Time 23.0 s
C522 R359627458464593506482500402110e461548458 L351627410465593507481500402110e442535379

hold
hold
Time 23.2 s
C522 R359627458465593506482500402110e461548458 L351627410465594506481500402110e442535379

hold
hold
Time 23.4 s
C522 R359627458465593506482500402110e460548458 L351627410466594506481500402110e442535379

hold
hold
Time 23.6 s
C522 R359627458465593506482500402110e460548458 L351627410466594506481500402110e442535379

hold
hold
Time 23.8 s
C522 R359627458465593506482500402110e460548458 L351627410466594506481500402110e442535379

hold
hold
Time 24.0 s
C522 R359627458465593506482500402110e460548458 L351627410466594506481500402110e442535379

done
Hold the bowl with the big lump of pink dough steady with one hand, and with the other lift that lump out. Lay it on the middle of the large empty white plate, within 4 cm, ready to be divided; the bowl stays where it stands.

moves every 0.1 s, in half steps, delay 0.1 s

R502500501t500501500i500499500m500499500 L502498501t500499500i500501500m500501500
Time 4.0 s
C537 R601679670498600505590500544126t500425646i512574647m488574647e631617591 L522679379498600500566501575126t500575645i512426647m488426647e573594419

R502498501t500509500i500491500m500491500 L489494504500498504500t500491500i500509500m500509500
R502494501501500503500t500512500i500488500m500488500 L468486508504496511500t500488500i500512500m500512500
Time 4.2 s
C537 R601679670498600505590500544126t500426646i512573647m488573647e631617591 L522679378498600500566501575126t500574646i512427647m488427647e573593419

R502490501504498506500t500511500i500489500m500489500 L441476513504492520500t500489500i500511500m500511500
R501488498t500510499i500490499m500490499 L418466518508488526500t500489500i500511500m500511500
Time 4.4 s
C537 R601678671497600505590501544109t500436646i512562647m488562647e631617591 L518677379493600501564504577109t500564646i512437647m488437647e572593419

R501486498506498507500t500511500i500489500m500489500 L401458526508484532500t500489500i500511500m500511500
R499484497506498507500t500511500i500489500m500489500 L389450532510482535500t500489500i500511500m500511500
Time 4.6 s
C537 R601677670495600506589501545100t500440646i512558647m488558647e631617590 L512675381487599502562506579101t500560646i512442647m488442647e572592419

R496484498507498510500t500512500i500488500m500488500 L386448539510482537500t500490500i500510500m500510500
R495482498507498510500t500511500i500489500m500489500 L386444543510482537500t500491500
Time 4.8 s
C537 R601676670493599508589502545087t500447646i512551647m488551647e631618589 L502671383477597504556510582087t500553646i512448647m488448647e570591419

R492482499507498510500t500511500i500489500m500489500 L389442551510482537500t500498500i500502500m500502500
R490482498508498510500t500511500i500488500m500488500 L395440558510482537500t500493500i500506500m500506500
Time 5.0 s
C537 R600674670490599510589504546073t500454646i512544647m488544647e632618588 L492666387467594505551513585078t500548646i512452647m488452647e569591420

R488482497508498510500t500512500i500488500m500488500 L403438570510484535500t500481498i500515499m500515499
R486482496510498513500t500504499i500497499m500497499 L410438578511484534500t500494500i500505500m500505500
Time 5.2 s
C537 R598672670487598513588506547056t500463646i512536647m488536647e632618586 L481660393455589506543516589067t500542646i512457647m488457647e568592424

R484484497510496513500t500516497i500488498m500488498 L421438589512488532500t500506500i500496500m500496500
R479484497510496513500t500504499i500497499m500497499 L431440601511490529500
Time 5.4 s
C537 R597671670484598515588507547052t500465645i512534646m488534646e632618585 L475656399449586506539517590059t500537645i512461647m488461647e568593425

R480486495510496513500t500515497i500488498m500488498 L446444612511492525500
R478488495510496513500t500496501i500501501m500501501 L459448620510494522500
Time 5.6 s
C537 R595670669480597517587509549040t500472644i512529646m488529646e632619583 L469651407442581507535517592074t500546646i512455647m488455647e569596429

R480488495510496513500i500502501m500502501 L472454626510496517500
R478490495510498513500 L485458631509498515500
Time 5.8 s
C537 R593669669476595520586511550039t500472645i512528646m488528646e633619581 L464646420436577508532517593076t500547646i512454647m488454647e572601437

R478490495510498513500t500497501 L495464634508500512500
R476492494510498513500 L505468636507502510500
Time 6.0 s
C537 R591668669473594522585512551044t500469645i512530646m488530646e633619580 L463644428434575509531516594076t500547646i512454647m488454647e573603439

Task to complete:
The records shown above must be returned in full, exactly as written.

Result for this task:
Time 23.0 s
C522 R359627458464593506482500402110e461548458 L351627410465593507481500402110e442535379

hold
hold
Time 23.2 s
C522 R359627458465593506482500402110e461548458 L351627410465594506481500402110e442535379

hold
hold
Time 23.4 s
C522 R359627458465593506482500402110e460548458 L351627410466594506481500402110e442535379

hold
hold
Time 23.6 s
C522 R359627458465593506482500402110e460548458 L351627410466594506481500402110e442535379

hold
hold
Time 23.8 s
C522 R359627458465593506482500402110e460548458 L351627410466594506481500402110e442535379

hold
hold
Time 24.0 s
C522 R359627458465593506482500402110e460548458 L351627410466594506481500402110e442535379

done
Hold the bowl with the big lump of pink dough steady with one hand, and with the other lift that lump out. Lay it on the middle of the large empty white plate, within 4 cm, ready to be divided; the bowl stays where it stands.

moves every 0.1 s, in half steps, delay 0.1 s

R502500501t500501500i500499500m500499500 L502498501t500499500i500501500m500501500
Time 4.0 s
C537 R601679670498600505590500544126t500425646i512574647m488574647e631617591 L522679379498600500566501575126t500575645i512426647m488426647e573594419

R502498501t500509500i500491500m500491500 L489494504500498504500t500491500i500509500m500509500
R502494501501500503500t500512500i500488500m500488500 L468486508504496511500t500488500i500512500m500512500
Time 4.2 s
C537 R601679670498600505590500544126t500426646i512573647m488573647e631617591 L522679378498600500566501575126t500574646i512427647m488427647e573593419

R502490501504498506500t500511500i500489500m500489500 L441476513504492520500t500489500i500511500m500511500
R501488498t500510499i500490499m500490499 L418466518508488526500t500489500i500511500m500511500
Time 4.4 s
C537 R601678671497600505590501544109t500436646i512562647m488562647e631617591 L518677379493600501564504577109t500564646i512437647m488437647e572593419

R501486498506498507500t500511500i500489500m500489500 L401458526508484532500t500489500i500511500m500511500
R499484497506498507500t500511500i500489500m500489500 L389450532510482535500t500489500i500511500m500511500
Time 4.6 s
C537 R601677670495600506589501545100t500440646i512558647m488558647e631617590 L512675381487599502562506579101t500560646i512442647m488442647e572592419

R496484498507498510500t500512500i500488500m500488500 L386448539510482537500t500490500i500510500m500510500
R495482498507498510500t500511500i500489500m500489500 L386444543510482537500t500491500
Time 4.8 s
C537 R601676670493599508589502545087t500447646i512551647m488551647e631618589 L502671383477597504556510582087t500553646i512448647m488448647e570591419

R492482499507498510500t500511500i500489500m500489500 L389442551510482537500t500498500i500502500m500502500
R490482498508498510500t500511500i500488500m500488500 L395440558510482537500t500493500i500506500m500506500
Time 5.0 s
C537 R600674670490599510589504546073t500454646i512544647m488544647e632618588 L492666387467594505551513585078t500548646i512452647m488452647e569591420

R488482497508498510500t500512500i500488500m500488500 L403438570510484535500t500481498i500515499m500515499
R486482496510498513500t500504499i500497499m500497499 L410438578511484534500t500494500i500505500m500505500
Time 5.2 s
C537 R598672670487598513588506547056t500463646i512536647m488536647e632618586 L481660393455589506543516589067t500542646i512457647m488457647e568592424

R484484497510496513500t500516497i500488498m500488498 L421438589512488532500t500506500i500496500m500496500
R479484497510496513500t500504499i500497499m500497499 L431440601511490529500
Time 5.4 s
C537 R597671670484598515588507547052t500465645i512534646m488534646e632618585 L475656399449586506539517590059t500537645i512461647m488461647e568593425

R480486495510496513500t500515497i500488498m500488498 L446444612511492525500
R478488495510496513500t500496501i500501501m500501501 L459448620510494522500
Time 5.6 s
C537 R595670669480597517587509549040t500472644i512529646m488529646e632619583 L469651407442581507535517592074t500546646i512455647m488455647e569596429

R480488495510496513500i500502501m500502501 L472454626510496517500
R478490495510498513500 L485458631509498515500
Time 5.8 s
C537 R593669669476595520586511550039t500472645i512528646m488528646e633619581 L464646420436577508532517593076t500547646i512454647m488454647e572601437

R478490495510498513500t500497501 L495464634508500512500
R476492494510498513500 L505468636507502510500
Time 6.0 s
C537 R591668669473594522585512551044t500469645i512530646m488530646e633619580 L463644428434575509531516594076t500547646i512454647m488454647e573603439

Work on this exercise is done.